For the active intervention group, the researcher then used a highlighter pen to identify all incorrect steps from the patient’s initial (pre-education) assessment on an “Inhaler Technique Label”, which was preprinted in Arabic with the relevant device checklist. The researcher attached the highlighted label to the patient’s controller inhaler (not the box), without covering any essential information (Fig. 1). Patients were provided with three extra highlighted labels to attach to new inhalers as they were purchased.

Follow-up

Each month, the researcher made a brief (<1 minute) telephone call to all participants (active and control) to ask if they had purchased a new inhaler. Active participants who had purchased a new inhaler were reminded to attach a label to their new inhaler.
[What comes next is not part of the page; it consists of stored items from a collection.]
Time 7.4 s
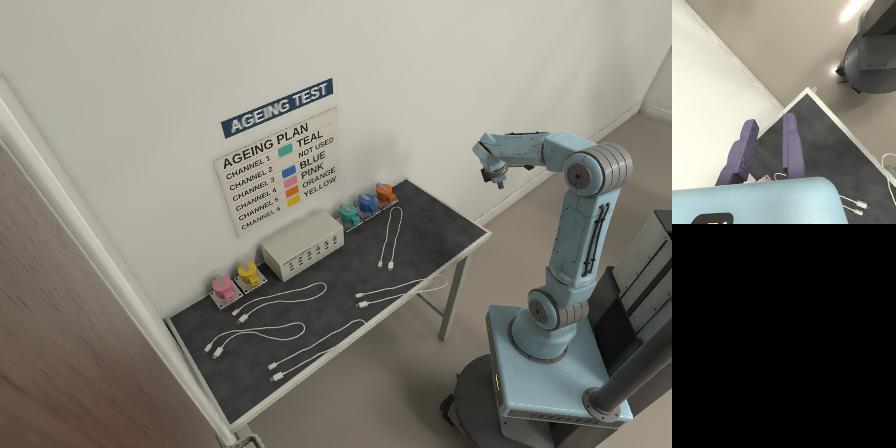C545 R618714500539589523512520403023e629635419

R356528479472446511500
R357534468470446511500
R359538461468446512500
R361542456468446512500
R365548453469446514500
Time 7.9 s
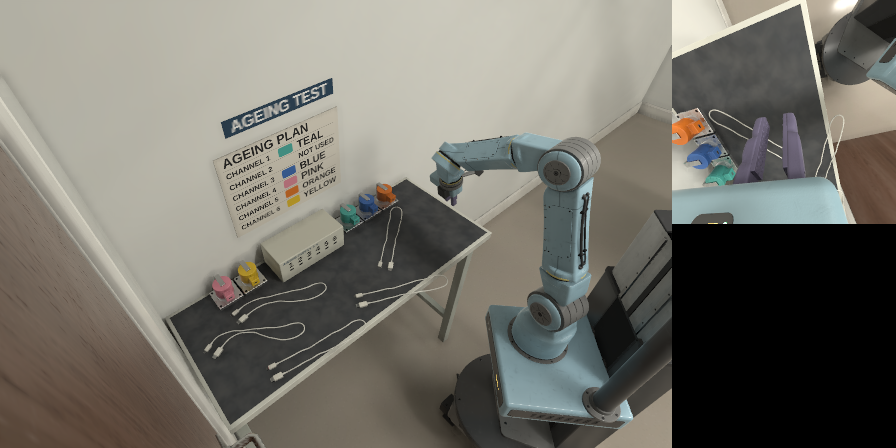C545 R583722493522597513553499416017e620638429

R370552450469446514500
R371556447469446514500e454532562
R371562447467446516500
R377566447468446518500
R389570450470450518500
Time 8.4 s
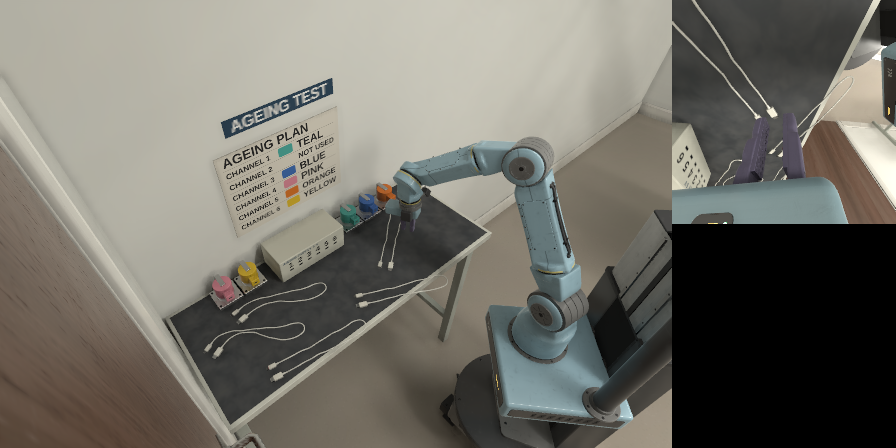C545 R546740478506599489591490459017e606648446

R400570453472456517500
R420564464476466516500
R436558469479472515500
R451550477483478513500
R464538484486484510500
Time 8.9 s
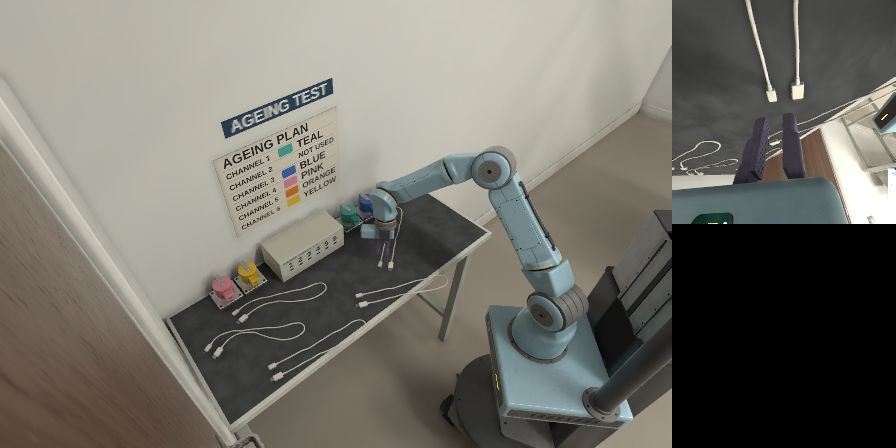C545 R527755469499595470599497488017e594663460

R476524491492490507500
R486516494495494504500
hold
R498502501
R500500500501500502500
Inhaler technique was not mentioned in the telephone calls for either group.

Three months after the baseline visit, a second trained researcher, blinded to randomization, assessed all participants on their inhaler technique, asthma control, controller and reliever use. The two researchers who assessed technique at baseline (pre and post-education) and at 3-month follow-up were trained by one investigator (IB). Inter-rater reliability, based on assessment of six non-study patients, showed a mean difference between assessment scores of 0.23 out of 9 (95% CI −0.09 to 0.54) (Bland and Altman analysis of difference).

After the final assessment, participants in both groups were re-trained in inhaler technique and received inhaler technique labels.

Data analysis

The primary outcome was change in inhaler technique score between post-education and 3 months. Data were analyzed with SPSS 20 (Chicago, Illinois). Differences with P < 0.05 were considered statistically significant. The proportions of patients who performed correct technique (all steps correct) and correct essential technique (essential steps correct) were compared with Pearson’s χ 2 test. For continuous variables (inhaler technique scores, ACT scores), comparisons between groups were performed by Independent Sample t test, Wilcoxon signed-rank test, and Mann–Whitney U-test.

In order to determine predictors of inhaler technique improvement at 3 months, a multiple linear regression analysis was performed. The dependent variable was inhaler technique score at 3 months. Independent variables included inhaler type (TH or ACC), intervention group (active or control), baseline inhaler technique score, gender, age and smoking status.